The following are additional ideas from this useful book that are salient to the four elements of “wise crowds” -- Diversity, Independence, Decentralization and Aggregation:

Diversity of opinion and background

  • When there is a lot of uncertainty, such as in the early days of an industry where the winners and losers haven't been sorted out, it's key to have a system that encourages, and funds, speculative ideas, even though they may have only slim possibilities of success. Even more important is diversity -- not in the sociological sense, but rather in a conceptual and cognitive sense. What makes a system successful is its ability to generate lots of losers, recognize them as such and then kill them off.

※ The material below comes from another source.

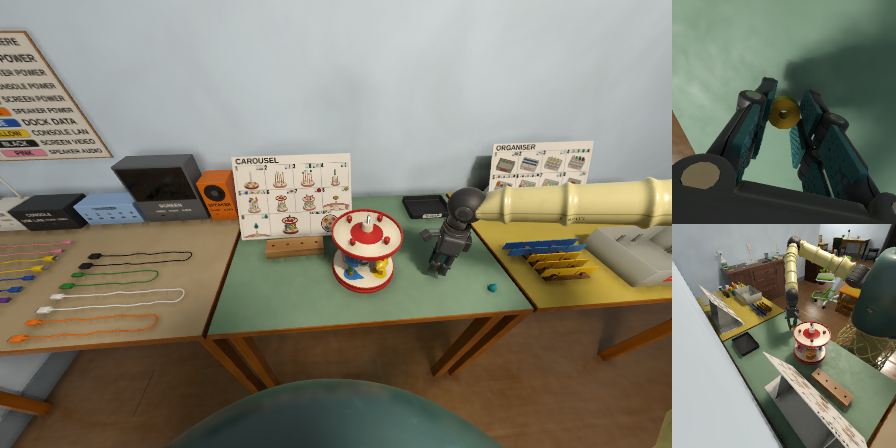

Sometimes the messiest approach is the wisest.
  • Diversity helps because it adds perspectives that would otherwise be absent and because it takes away, or at least weakens, some of the destructive characteristics of group decision making.
  • We know that the crowds that make the best collective judgments are crowds where there's a wide range of opinions and diverse sources of information, where people's biases can cancel themselves out, rather than reinforcing each other. Individual irrationality can add up to collective rationality.
  • Decision markets are well suited to companies because they circumvent the problems that obstruct the flow of information at too many firms: political infighting, sycophancy, and a confusion of status with knowledge. The anonymity of the markets and the fact that they yield a relatively clear solution, while giving individuals an unmistakable incentive to uncover and act on good information, means their potential value is genuinely hard to overestimate.
  • Studies have found that groups of smart and not-so-smart people almost always do better in decision making than a group just of smart people. The development of knowledge may depend on maintaining an influx of the naïve and ignorant, because competitive victory does not reliably go to the properly educated. My take-away: Teams I've worked on always benefit from the fresh perspective of a newcomer.
  • Homogenous groups are great at doing what they do well, but they become progressively less able to investigate alternatives. It also fosters the palpable pressures toward conformity that groups often bring to bear on their members.
  • Diversity contributes not just by adding different perspectives to the group but also by making it easier for individuals to say what they really think.

Independence

  • Paradoxically, the best way for a group to be smart is for each person in it to think and act as independently as possible.
  • Independence doesn’t mean isolation but it does mean relative freedom from the influence of others.
  • Independence is critical for two reasons 1) it keeps mistakes that people make from becoming correlated; 2) independent individuals are more likely to have new information rather than the same old data everyone is familiar with.
  • If you want to improve an organization's or economy's decision making, one of the best things you can do is make sure, as much as possible, that decisions are made simultaneously rather than one after another.

Decentralization

  • What do we mean by “decentralization?” Power does not reside in one central location, and many of the important decisions are made by individuals based on their own local and specific knowledge, rather than by an omniscient or farseeing planner.
  • Decentralization’s greatest strength is that it encourages independence and specialization on the one hand, while still allowing people to coordinate their activities and solve difficult problems on the other.
  • A decentralized system can only produce genuinely intelligent results if there's a means of aggregating the information of everyone in the system.

Aggregation

  • Groups generally need rules to maintain order and coherence, and when those elements are missing or malfunctioning the result is trouble. Groups benefit from talking to and listening to each other, but, paradoxically, too much communication can make the group as a whole less intelligent.